Driven by the discourse on climate change and species extinction, the methods of sustainable viticulture are increasingly moving into the public eye.

The loss of biodiversity and global warming are becoming increasingly clear as two of the greatest challenges of our time. Viticulture is not unaffected by these developments either. Highly dependent on soil and weather conditions, extreme phenomena such as heat, drought, storms or hail can result in immense crop failures and thus major losses for winegrowers. In addition, some methods of conventional viticulture are likely to contribute to the progression of the global crisis themselves.

For Collectors Wine World, too, the issue of responsibility in viticulture is playing an increasingly important role. In order to integrate our community of Family & Friends into the discourse, we will devote the next few weeks to the most important concepts of sustainable wine business.

Climate change and species extinction are boosting interest in sustainable viticulture

With the disappearance of natural habitats due to human intervention, more and more animal and plant species see themselves threatened with extinction. One reason for this decline in biodiversity is the ongoing intensification of agriculture. Under certain conditions, nature can certainly benefit from the cultural activities of man.

The methods of integrated and organic viticulture think about the consequences of agricultural activities for the environment from the outset. In order to protect nature and use its resources sustainably, the issue of biodiversity is therefore actively incorporated into the management of vineyards.

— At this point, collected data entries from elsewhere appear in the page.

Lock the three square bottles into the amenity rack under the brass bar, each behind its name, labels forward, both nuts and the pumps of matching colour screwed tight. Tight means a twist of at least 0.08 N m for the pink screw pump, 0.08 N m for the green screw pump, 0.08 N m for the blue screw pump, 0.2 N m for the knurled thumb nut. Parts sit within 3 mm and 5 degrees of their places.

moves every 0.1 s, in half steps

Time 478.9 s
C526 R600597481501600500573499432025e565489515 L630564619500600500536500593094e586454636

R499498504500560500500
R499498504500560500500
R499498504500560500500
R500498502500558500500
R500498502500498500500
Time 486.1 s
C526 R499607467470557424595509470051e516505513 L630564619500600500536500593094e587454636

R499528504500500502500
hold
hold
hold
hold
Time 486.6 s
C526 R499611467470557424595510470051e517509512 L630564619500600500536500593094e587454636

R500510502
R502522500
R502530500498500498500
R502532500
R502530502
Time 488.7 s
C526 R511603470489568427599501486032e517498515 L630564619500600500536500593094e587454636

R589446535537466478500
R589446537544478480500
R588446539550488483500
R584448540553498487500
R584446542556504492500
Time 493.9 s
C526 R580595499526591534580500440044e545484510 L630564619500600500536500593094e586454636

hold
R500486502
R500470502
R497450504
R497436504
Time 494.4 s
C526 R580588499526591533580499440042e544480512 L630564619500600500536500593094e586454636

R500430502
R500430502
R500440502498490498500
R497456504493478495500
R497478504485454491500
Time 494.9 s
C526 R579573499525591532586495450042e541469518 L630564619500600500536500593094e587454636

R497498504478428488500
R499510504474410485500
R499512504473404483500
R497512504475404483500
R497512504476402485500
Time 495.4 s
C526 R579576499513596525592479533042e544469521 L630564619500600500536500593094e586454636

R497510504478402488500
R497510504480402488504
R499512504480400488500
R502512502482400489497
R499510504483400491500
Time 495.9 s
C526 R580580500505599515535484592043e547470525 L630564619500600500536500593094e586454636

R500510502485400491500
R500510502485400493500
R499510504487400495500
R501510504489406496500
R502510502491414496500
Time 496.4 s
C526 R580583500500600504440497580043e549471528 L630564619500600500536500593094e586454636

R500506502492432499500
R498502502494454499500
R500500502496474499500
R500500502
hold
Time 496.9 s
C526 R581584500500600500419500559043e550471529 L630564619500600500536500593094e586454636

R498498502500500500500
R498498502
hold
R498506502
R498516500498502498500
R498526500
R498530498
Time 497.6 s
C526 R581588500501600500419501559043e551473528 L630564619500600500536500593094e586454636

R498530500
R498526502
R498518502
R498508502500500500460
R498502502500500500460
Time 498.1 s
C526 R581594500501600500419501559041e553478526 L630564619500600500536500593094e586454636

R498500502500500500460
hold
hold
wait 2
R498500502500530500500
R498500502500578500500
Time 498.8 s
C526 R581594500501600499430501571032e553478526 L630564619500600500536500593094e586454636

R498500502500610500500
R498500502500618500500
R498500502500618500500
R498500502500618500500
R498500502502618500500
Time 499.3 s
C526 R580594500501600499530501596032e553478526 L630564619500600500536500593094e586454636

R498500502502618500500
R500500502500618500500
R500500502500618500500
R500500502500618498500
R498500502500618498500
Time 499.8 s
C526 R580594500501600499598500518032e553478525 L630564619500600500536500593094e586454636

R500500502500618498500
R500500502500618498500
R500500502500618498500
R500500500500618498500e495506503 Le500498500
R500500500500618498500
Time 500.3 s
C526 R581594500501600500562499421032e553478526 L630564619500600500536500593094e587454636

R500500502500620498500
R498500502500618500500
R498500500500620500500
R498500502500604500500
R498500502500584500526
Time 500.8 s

With species-rich vegetation between the rows of vines, additionally sown wild plant species and an overall close-to-nature cultivation method, sustainably thinking winegrowers set themselves the goal of promoting biological diversity in the ecosystem of their vineyards, mitigating the negative effects of monocultures and continuing to produce wines of the highest quality. By exchanging chemical synthetic pesticides and artificial fertilizers for organic fertilizers and plant or mineral preparations for plant protection, they initiate the change from exploitative to cooperative work with nature.

In order to honour precisely these pioneers among winegrowers for their commitment and courage, we have been highlighting environmentally friendly wines in our portfolio with our BEST-IN-WINE seal since 2019.